Character sizes, inter-character gaps, and other text punctuation characteristics have been modeled using geometric models, in order to improve the quality of the text segmentation, thereby providing better alignment quality. This approach has been applied, for example, on Japanese texts in [43] and Chinese texts in [40]. These methods are typically designed for a specific language and character properties, and it is not clear how to generalize them from one language to another, where these properties change.
The methods above are all fully automatic. A different approach which has been gaining in popularity is to offer manuscript scholars convenient software systems for transcript alignment. Several such tools include the text–image linking environment (TILE) [33], the UVic image markup tool project [14], and the TextGrid system [21]. Though these software tools can be of immense help towards cataloging the text in manuscript images, applying them to the huge collections of digitized manuscript images may be too labor intensive.
In contrast to the methods mentioned above, ours does not use expert knowledge of the properties of the language or typeface used by its characters. Furthermore, our method does not require training data to adapt to a manuscript type. Instead, we use direct, image-to-image, per pixel matching techniques between the manuscript image and a rendered image produced using a font sufficiently similar to the one used in the text. Though the quality of our alignments can depend on the suitability of this user-selected font, our system is designed to be robust even in cases when it is only a rough approximation to the typeface used by the scribe when writing the manuscript. Finally, compared to the software tools described above, our system is designed to be applied automatically, though it can be extended to allow for manual corrections. Moreover, when processing long manuscripts, images, manual corrections can be used to learn how to better estimate correspondences and improve alignment from one manuscript line to the next.
3 Method Overview
Our pipeline is illustrated in Fig. 1. For an input manuscript image and a text file containing its line-by-line transcript, our system performs the following steps. We begin processing the manuscript image by applying the line detection method of Wolf et al. [39] in order to obtain individual lines of text in the image. This method first binarizes the manuscript image and then projects the binary values onto the vertical axis. Peaks are then detected on these projected values in order to localize each line. Lines are then individually trimmed at their horizontal boundaries, detected by projecting the binary values of each line onto the horizontal axis (Fig. 1, Step 1, left). The output of this step can then be manually adjusted using a graphical user interface designed for this purpose.
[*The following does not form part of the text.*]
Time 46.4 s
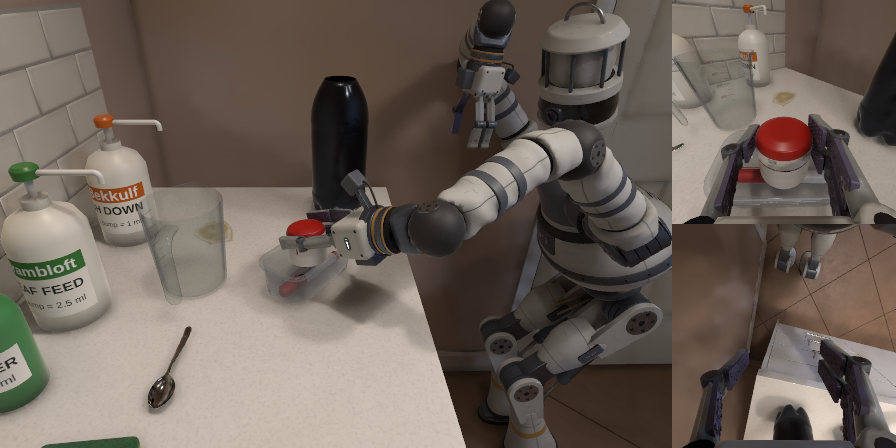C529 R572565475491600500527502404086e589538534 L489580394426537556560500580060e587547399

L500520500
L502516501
The stages of our transcript alignment method. Top row: Our input is a historical manuscript image (left), along with a line-by-line transcript of the text in the image (right). Step 1, left: Each manuscript line is horizontally projected and trimmed; right, each matching line of the transcript is rendered using a suitable typeface, producing a matching reference image. Step 2: FPLBP codes [37] are computed for the pixels of each image (codes color coded). Step 3: Each pixel is represented by the frequency histogram of the codes in its elongated neighborhood. Step 4: Dense correspondences are established between these two histogram matrices, using SIFT flow [23]. Bottom row: the output flow (shown here color coded) matches each pixel in the manuscript line with a pixel in the rendered, reference image, providing access to its known character label
Once lines are isolated, our problem becomes that of assigning transcript character labels to each of the pixels of ink and of inter-word spaces in the line. To this end we render the matching transcript text line, producing a synthetic, reference image of the text (Fig. 1, Step 1, right). This is performed using a suitable font chosen for the purpose. Font selection is performed in order to produce a reference image in the same script and style (e.g., cursive, and print). In practice, the reference image fonts are not expected to be identical to those in the manuscript and, as we later show, can often be very different.
We maintain the spatial location of each character, as it is rendered onto the reference image. We therefore have a per pixel character label for all the reference image pixels. These labels are illustrated in Fig. 2 where a zoomed-in view of the reference image is shown above the pixel labels, visualized as colors. The transition from colder colors to warmer colors reflects the indices to the letters of the transcript; colder colors represent lower indices and warmer colors, higher indices. Note in particular that spaces and punctuation marks are also labeled with indices to transcript letters.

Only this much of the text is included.